As she was leaving for the day, she dropped by the main office to check her mail box. She was standing by her cubby hole thumbing through the various pieces of mail, when the departmental chairman, Mitchell Marks, came through, ushering an elegantly-dressed, middle-aged woman wearing a silver, silk, designer suit.
“Mitchell,” said the attractive woman, “I will expect that chili cook-off of yours to be a smash success! Just like last year’s!”
“With your donation, Katherine,” replied their chair in his typical dour fashion, “it’s sure to be.”
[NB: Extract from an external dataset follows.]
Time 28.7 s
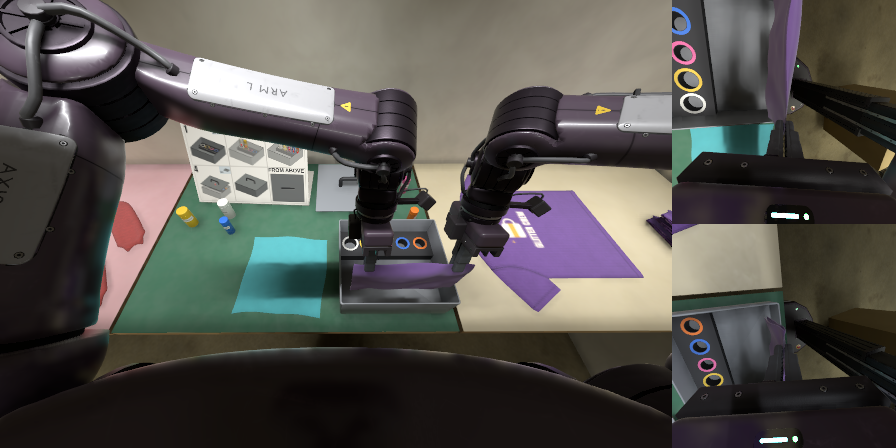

With a tinkling laugh, the woman gave Mitchell two quick social kisses on either side of his face. Then smiling, she turned and exited from the main office. Mitchell turned to return to his private domain, located beyond Jane Marie’s small alcove. He noticed Pamela, standing before the wall of faculty mailboxes.
“Pamela,” he greeted her warmly. “Just departing?”
“Looks like you found a donor for the chili cook-off?” she asked in regard to the recently departed woman.
“Oh, yes!” he replied. “Katherine Brewster. She’s always been very generous to our department.”
“Katherine Brewster?” asked Pamela, “The mayor’s wife?”
“The very one,” responded Mitchell, heading back towards his office. Pamela followed him, eyeing Jane Marie as she passed her desk. The pert secretary gave her a wide-eyed shrug.
“I had no idea that the mayor’s wife was interested in Grace,” said Pamela, pondering the recent interaction between the wife of the town’s top politico and her boss. Mitchell wandered into his office and behind his desk. He seemed totally nonplussed when Pamela followed him in, uninvited.
“I don’t know how interested she is in any other department,” mused Mitchell, casually lifting his feet up onto the edge of his massive desk, “but she’s very interested in Psychology.”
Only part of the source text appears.